Consommation de médicaments psychotropes : Les jeunes comprimés

La consommation de psychotropes prend de l’ampleur. Il suffit de consulter les bilans des services en charge de lutter contre ce mal qui font état de prises colossales. Considérées comme des «drogues douces», les psychotropes, dont la vente a fini par être réglementée, n’en sont pas moins dangereux. Un de nos journalistes s’est rapproché de nombreux jeunes et de leurs familles. Les premiers racontent leurs premiers pas vers l’enfer et les difficultés de s’en défaire. Les secondes ne cachent pas leur désarroi face à la dérive de leurs enfants. Dans notre dossier, des praticiens expliquent aussi les causes d’un phénomène qui nourrit la violence sociale. On présente enfin ceux qui mènent un combat, notamment à Tizi-Ouzou et Blida, dans des structures ouvertes à ceux qui veulent sortir de ce cercle vicieux.

Les psychotropes sont en même temps des drogues et des médicaments. Ils ont la propriété de modifier le psychisme soit par leurs propriétés sédatives ou par leurs propriétés stimulantes. Ces médicaments sont censés agir sur des états dépressifs tels que la tristesse profonde, l’épuisement psychique et l’anxiété. La consommation de psychotropes (hypnotiques et psychodysleptiques) notamment chez les jeunes est un phénomène en expansion. Mais le problème réside dans le fait qu’ils sont utilisés en dehors de leur usage thérapeutique.

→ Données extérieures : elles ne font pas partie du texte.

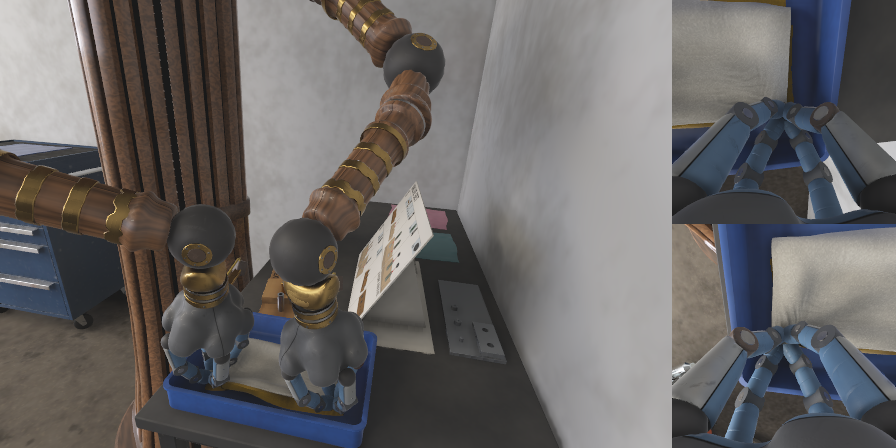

Le Pr Mohamed El Amine Bencharif, chef du service de psychiatrie légale à l’hôpital Frantz-Fanon de Blida, distingue six grandes catégories à savoir les antidépresseurs qui sont des médicaments qui stimulent l’humeur et visent à développer l’état affectif des personnes dépressives vers le bien-être.  Les hypnotiques ou somnifères, prescrits en cas d’insomnie, provoquent ou maintiennent un sommeil normal c’est-à-dire avec conservation des cycles de sommeil appartenant à la famille des benzodiazépines comme le Tranxène et une nouvelle classe de médicaments qui vient d’être mise sur le marché comme le Lysanxia. Les anxiolytiques ou tranquillisants servent à diminuer l’angoisse et les manifestations de l’anxiété. Ils peuvent induire une dépendance en traitement prolongé. Les neuroleptiques sont des médicaments utilisés pour traiter les maladies psychiatriques, notamment et principalement dans le cas de psychoses. Les thymorégulateurs, des régulateurs de l’humeur, constituent les traitements de fond du trouble bipolaire. En dernier lieu, les psychodysleptiques qui désignent les substances qui perturbent l’activité mentale et la vigilance. Ils désignent les drogues illicites. Elles ne sont pas utilisées comme médicaments et provoquent une dépendance. «Comme tout médicament, l’usage abusif entraîne des effets secondaires sur la santé.  Tous les médicaments psychotropes ou ceux utilisés en cardiologie ou dans n’importe quelle spécialité sont dangereux quand ils sont détournés de leur usage initial», souligne le Pr Mohamed El Amine Bencharif. Selon lui, les psychotropes sont détournés de leur usage initial, ce qui représente un grand danger pour la société. «Ces personnes qui sont à la recherche d’un bien-être ne savent pas qu’elle sont en train de se détruire», a-t-il ajouté.
Selon le Pr Bencharif, les psychotropes ne sont pas les seuls médicaments utilisés en toxicomanie, il y en a d’autres consommés par les jeunes et connus sous le nom de Prégabaline, communément appelé Saroukh (missile, ndlr), destiné au traitement des douleurs neuropathiques. Il a tenu à préciser que les saisies par les forces de l’ordre de quantités importantes de psychotropes ne proviennent pas exclusivement du secteur pharmaceutique ou du milieu hospitalier mais des laboratoires clandestins qui s’adonnent à la fabrication de ces produits avec des techniques de production très faciles. «En dehors des pharmacodépendants, il faut chercher ailleurs l’origine de ce mal et sauver l’avenir de ces jeunes», a-t-il recommandé. «La prévention est le maître-mot. Il faut aussi penser à donner des palliatifs à ces jeunes en développant chez eux la culture du volontariat et en associant également le mouvement associatif», a-t-il conclu.